My question is what is the nature of the $$\displaystyle h^i$$ ... given that $$\displaystyle \text{dx}_P^j$$ is a constant mapping from an open subset $$\displaystyle U$$ of $$\displaystyle \mathbb{R}^n$$ it seems that the $$\displaystyle h^i$$ are real numbers ...

... BUT ... then it seems strange that $$\displaystyle \text{dx}_P^j (h^1, \cdot \cdot \cdot , h^n) = h^j$$ ... that is ... how can the function evaluate to a real number when it is a constant mapping into $$\displaystyle \mathbb{R}^{ n \ast }$$ ... ... it should evaluate to a linear functional, surely ....
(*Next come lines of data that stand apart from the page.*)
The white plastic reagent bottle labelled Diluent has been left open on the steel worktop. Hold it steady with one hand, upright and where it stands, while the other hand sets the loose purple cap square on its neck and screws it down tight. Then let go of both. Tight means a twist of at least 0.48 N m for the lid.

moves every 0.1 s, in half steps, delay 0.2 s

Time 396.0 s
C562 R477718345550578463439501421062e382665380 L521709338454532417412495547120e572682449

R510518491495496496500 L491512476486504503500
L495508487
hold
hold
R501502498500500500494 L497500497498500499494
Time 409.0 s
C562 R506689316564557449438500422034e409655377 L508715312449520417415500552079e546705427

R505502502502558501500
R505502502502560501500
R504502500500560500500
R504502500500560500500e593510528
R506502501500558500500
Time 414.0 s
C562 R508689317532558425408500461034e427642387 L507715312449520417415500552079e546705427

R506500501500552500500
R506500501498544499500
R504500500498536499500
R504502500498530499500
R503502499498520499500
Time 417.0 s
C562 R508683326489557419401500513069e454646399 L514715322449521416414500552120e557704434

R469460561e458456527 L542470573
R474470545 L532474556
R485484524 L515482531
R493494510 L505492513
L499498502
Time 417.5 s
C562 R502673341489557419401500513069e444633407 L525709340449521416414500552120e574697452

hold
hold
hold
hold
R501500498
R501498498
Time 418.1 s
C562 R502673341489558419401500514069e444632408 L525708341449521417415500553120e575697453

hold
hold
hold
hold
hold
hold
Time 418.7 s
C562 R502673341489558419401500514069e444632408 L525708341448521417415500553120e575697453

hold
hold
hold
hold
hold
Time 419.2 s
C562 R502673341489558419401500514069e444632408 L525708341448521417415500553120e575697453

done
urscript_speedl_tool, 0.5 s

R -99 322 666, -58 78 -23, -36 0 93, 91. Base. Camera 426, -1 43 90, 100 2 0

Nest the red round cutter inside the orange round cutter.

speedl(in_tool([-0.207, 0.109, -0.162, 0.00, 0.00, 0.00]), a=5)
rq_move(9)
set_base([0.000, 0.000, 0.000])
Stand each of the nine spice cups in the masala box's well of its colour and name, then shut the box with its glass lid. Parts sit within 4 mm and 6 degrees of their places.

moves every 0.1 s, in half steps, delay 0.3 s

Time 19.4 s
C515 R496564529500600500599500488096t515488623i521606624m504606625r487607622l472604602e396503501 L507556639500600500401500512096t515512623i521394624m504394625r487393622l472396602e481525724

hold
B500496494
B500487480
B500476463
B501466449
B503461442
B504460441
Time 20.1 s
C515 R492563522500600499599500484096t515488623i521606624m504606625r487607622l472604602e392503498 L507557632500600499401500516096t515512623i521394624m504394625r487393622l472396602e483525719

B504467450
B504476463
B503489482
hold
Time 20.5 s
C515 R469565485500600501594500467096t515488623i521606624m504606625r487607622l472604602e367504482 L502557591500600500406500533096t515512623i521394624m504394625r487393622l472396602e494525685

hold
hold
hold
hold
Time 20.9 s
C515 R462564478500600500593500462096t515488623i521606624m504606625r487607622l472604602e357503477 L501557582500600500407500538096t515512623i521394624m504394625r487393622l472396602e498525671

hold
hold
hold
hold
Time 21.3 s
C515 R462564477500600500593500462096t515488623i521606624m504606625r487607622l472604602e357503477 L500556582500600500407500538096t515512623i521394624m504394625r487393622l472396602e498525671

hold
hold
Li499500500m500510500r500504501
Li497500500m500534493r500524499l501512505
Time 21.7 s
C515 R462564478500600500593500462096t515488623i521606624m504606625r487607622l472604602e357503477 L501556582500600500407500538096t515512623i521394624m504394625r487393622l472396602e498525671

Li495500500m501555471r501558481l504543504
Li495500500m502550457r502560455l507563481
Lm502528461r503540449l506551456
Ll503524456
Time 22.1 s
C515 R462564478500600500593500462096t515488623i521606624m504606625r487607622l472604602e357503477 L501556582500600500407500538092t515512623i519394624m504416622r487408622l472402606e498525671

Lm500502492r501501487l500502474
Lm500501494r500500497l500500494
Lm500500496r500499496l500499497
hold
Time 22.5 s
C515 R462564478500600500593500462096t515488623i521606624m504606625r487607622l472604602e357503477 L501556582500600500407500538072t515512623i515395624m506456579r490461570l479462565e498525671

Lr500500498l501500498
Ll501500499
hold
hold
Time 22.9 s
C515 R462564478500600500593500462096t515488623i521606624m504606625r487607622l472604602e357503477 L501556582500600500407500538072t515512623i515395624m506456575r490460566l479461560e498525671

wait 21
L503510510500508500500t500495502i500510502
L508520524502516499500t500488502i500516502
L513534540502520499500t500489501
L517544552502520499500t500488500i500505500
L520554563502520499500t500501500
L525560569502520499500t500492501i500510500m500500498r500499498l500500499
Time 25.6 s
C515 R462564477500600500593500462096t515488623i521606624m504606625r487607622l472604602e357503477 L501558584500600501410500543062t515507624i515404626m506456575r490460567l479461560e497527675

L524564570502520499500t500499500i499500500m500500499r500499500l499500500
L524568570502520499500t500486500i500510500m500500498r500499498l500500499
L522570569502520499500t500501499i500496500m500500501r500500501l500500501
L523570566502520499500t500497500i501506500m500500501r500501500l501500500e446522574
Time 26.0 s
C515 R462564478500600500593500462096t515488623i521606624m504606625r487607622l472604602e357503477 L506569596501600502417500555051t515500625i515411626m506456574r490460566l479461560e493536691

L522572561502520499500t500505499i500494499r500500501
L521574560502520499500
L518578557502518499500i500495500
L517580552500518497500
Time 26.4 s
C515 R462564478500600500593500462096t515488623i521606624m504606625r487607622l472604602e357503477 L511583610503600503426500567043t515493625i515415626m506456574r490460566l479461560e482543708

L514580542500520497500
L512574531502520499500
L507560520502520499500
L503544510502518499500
... indeed ... should Browder have written ...

$$\displaystyle \text{dx}_P^j (h^1, \cdot \cdot \cdot , h^n) = \tilde{e}^j$$

Can someone please clarify the above ...

Peter

#### GJA

##### Well-known member
MHB Math Scholar
Hi Peter ,

My question is what is the nature of the $$\displaystyle h^i$$ ... given that $$\displaystyle \text{dx}_P^j$$ is a constant mapping from an open subset $$\displaystyle U$$ of $$\displaystyle \mathbb{R}^n$$ it seems that the $$\displaystyle h^i$$ are real numbers ...
The nature of the $h$'s is that they are the components of a vector expressed in the basis $e_{1},\ldots, e_{n}$. The $h$'s are real numbers.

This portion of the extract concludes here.